Have you solved this problem? I had the same problem, I set batch size to 1 and works to 0. Training tiny model on 3090, In epoch1, get a "out of memory" error
Same issue, trying to train in AWS on the g4dn instance and getting torch.cuda.OutOfMemoryError: CUDA out of memory.
even after I set pin_memory
to False
Same issue on colab GPU: torch 1.13.1+cu116 CUDA:0 (Tesla T4, 15109.75MB) Error:
Epoch gpu_mem box obj cls total labels img_size
0/54 11.6G 0.08637 0.07074 0.07379 0.2309 655 640: 3% 5/157 [00:17<08:40, 3.43s/it]
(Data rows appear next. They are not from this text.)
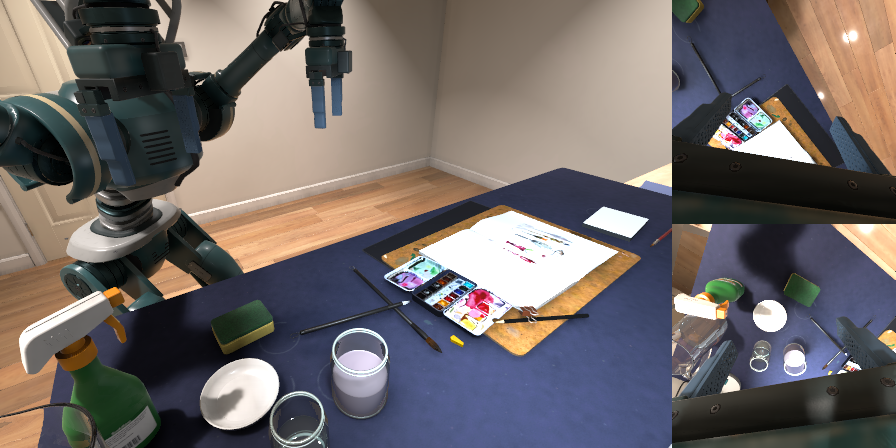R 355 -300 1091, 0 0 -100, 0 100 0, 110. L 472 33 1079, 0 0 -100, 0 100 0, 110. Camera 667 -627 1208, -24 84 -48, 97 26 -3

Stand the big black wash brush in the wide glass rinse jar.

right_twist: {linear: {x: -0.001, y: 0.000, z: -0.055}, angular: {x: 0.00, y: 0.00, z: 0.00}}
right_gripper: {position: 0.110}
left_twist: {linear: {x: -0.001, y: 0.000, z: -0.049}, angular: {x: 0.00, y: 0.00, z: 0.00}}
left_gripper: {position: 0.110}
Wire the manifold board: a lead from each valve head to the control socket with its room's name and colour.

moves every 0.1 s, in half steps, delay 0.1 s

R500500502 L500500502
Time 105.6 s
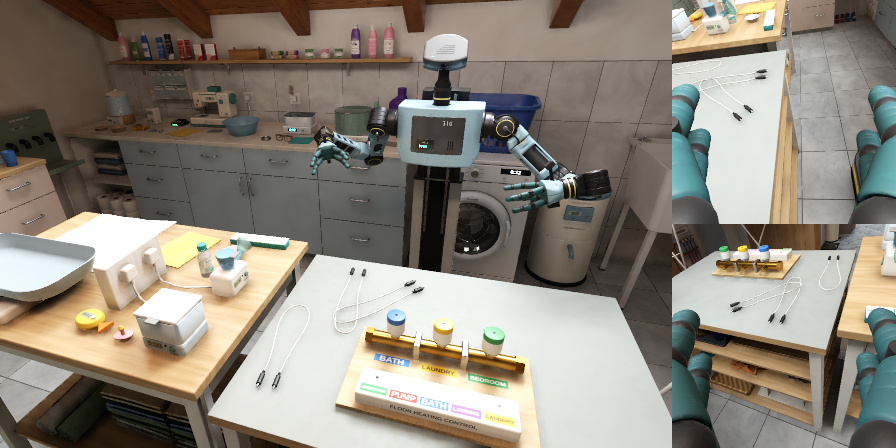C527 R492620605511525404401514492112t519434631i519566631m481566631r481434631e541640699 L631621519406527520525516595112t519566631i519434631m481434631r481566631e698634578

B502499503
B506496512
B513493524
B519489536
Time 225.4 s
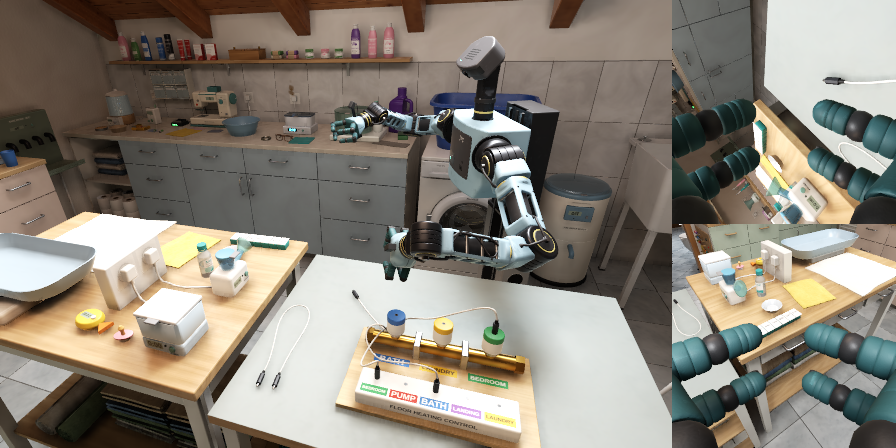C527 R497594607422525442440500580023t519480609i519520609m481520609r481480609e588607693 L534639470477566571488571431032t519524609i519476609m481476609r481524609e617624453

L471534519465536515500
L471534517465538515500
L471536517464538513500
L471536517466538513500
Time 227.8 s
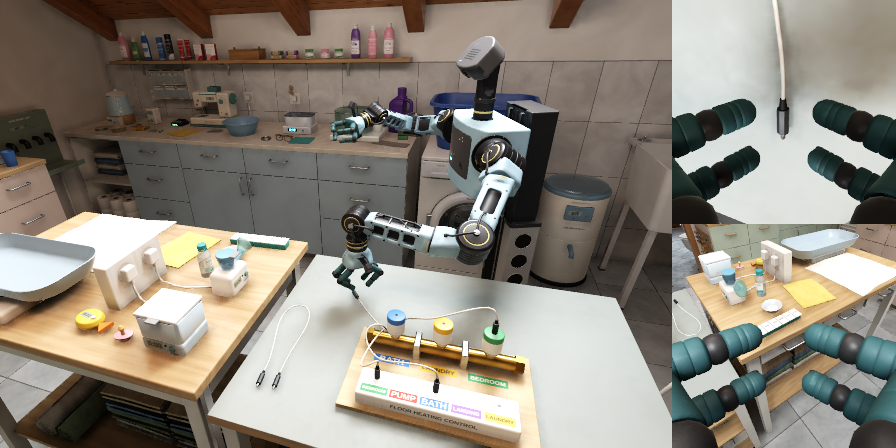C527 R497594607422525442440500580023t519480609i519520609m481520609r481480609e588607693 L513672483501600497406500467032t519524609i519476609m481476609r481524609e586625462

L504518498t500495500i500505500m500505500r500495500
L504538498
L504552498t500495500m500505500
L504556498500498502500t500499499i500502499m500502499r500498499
Traceback (most recent call last):
File "train.py", line 616, in
Can somebody help with this problem ?
Same issue here, reduced the batch size down to 4, getting ~19/24 GB used in my Titan RTX during the first epoch. Now I'm at the fourth epoch with 21.3 GB of used memory, and something tells me it's not going down
I am trying to train Yolov7 on custom dataset with less then 500 images. I am following the official tutorial of Yolov7 with roboflow (https://colab.research.google.com/drive/1X9A8odmK4k6l26NDviiT6dd6TgR-piOa#scrollTo=nD-uPyQ_2jiN). However, when I am training the model on custom dataset I am getting cuda out of memory error.
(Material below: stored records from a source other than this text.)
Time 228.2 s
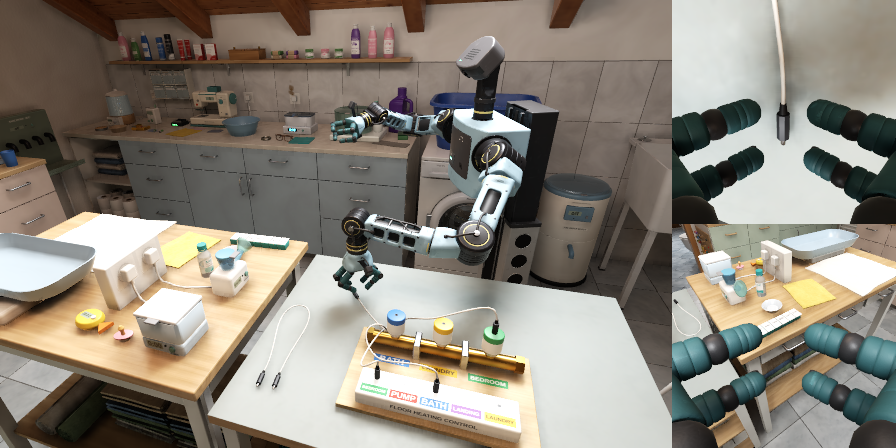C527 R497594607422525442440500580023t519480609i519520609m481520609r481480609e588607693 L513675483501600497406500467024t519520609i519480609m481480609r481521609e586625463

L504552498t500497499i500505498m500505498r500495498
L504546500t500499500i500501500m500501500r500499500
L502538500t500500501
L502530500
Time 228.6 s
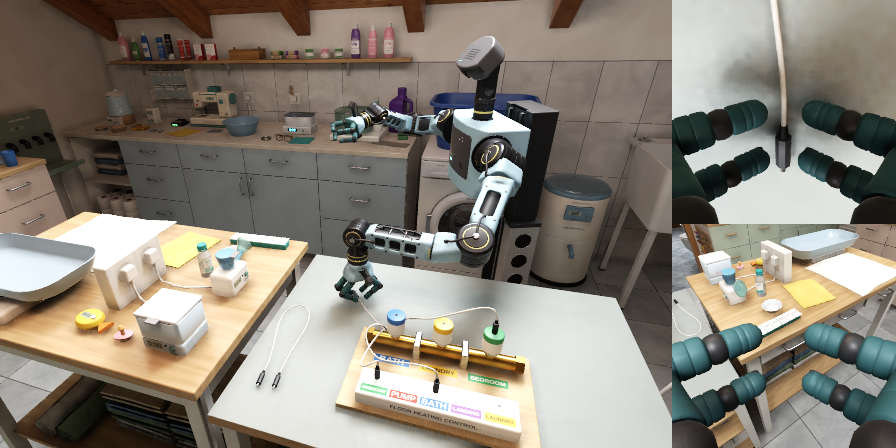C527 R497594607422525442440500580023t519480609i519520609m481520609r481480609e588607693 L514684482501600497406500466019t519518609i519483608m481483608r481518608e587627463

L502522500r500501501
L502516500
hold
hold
Device Information: torch 1.12.1+cu113 CUDA:0 (Tesla T4, 15109.75MB) Notebook: Colabs
Starting training for 55 epochs...
Traceback (most recent call last): File "train.py", line 616, in
train(hyp, opt, device, tb_writer)
File "train.py", line 361, in train
pred = model(imgs) # forward
File "/usr/local/lib/python3.7/dist-packages/torch/nn/modules/module.py", line 1130, in _call_impl
return forward_call(*input, kwargs)
File "/content/yolov7/models/yolo.py", line 599, in forward
return self.forward_once(x, profile) # single-scale inference, train
File "/content/yolov7/models/yolo.py", line 625, in forward_once
x = m(x) # run
File "/usr/local/lib/python3.7/dist-packages/torch/nn/modules/module.py", line 1130, in _call_impl
return forward_call(*input, *kwargs)
File "/content/yolov7/models/common.py", line 507, in forward
return self.act(self.rbr_dense(inputs) + self.rbr_1x1(inputs) + id_out)
File "/usr/local/lib/python3.7/dist-packages/torch/nn/modules/module.py", line 1130, in _call_impl
return forward_call(input, kwargs)
File "/usr/local/lib/python3.7/dist-packages/torch/nn/modules/container.py", line 139, in forward
input = module(input)
File "/usr/local/lib/python3.7/dist-packages/torch/nn/modules/module.py", line 1130, in _call_impl
return forward_call(*input, **kwargs)
File "/usr/local/lib/python3.7/dist-packages/torch/nn/modules/conv.py", line 457, in forward
return self._conv_forward(input, self.weight, self.bias)
File "/usr/local/lib/python3.7/dist-packages/torch/nn/modules/conv.py", line 454, in _conv_forward
self.padding, self.dilation, self.groups)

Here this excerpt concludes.